Philip Foster (January 29, 1805 – March 17, 1884) was one of the first white settlers in Oregon, United States. The farmstead he established in Eagle Creek in 1847 became a stopping post for pioneers heading west along the Oregon Trail. Approximately 10,000 emigrants are believed to have passed through. The farm was listed on the National Register of Historic Places in 1980.

==Early life==
Foster was a successful businessman from Argyle, Maine. In the early 19th century he, like many others, headed west, recognizing the prospects of business in the Oregon Country. In 1842, the Fosters and Francis William Pettygrove's family (Foster's wife, Mary Charlotte, was Pettygrove's sister) sailed from New York for Oregon on the ship Victoria, an A.G. & A.W. Benson vessel via the Sandwich Islands (Hawaii). They were delayed on the Sandwich Islands for six months before heading on to the Willamette Valley, arriving in Oregon City in 1843.

==Oregon==
In Oregon City on the Willamette River Foster and Pettygrove established a general store. The two-story building served both as a store and a home for the Foster family. Foster subsequently formed many partnerships, including establishing a flour mill with Dr. John McLoughlin. In 1844, Foster became the second treasurer of the provisional government in the Oregon Country.

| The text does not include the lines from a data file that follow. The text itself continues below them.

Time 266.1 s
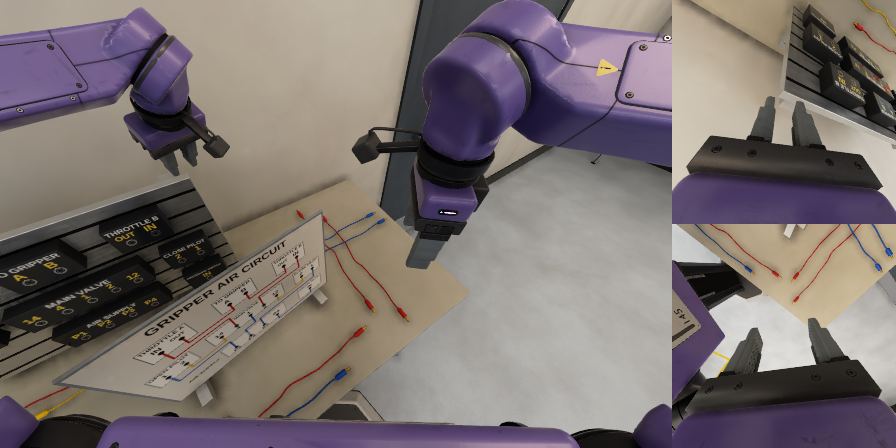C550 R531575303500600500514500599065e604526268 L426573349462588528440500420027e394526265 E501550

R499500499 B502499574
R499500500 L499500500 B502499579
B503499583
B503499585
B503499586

In 1845, Sam Barlow was unwilling to pay the Hudson's Bay Company bateaux to float down the dangerous Columbia River, so he, his family, and the rest of their wagon train searched for another route around Mount Hood. Joined by subsequent wagon trains, Barlow, Joel Palmer and emigrant Lock scouted for routes around the mountain. Palmer spotted possible passage from the heights of Mount Hood. Barlow with fellow traveler William H. Rector set out to blaze a trail, but they became lost on the mountain. After being rescued by local Indians and cattle drovers, Barlow met Foster at his Oregon City store where Barlow bought provisions and hired oxen to rescue his snowbound party.

Foster became Barlow's business partner in building the Mount Hood Toll Road (now known as the Barlow Road) in 1846, which became the last leg of the overland Oregon Trail to Oregon City. Philip Foster moved his family from Oregon City and settled along the toll road, where he had a store, cabins for rent, orchards, gardens, and pastures for grazing stock. The Fosters received thousands of wagons and guests. At the sometimes overcrowded rest stop known as "Foster's Place" or "Foster's Ranch," some travelers paid to sleep on the family's parlor floor. The family also provided home-cooked meals for the emigrants. Charging whatever they could, the Fosters thrived. Foster also established various facilities at his residence including blacksmith services, a designated cabin for housing overnight customers, as well as a thriving general store. Philip Foster Farm has been preserved and is now open to visitors. It is listed on the National Register of Historic Places.

Philip Foster died Monday, March 17, 1884, of a heart attack at his home in Eagle Creek in the doorway of the kitchen, the Philip Foster Farm. Mary Charlotte died in 1880 of typhoid fever.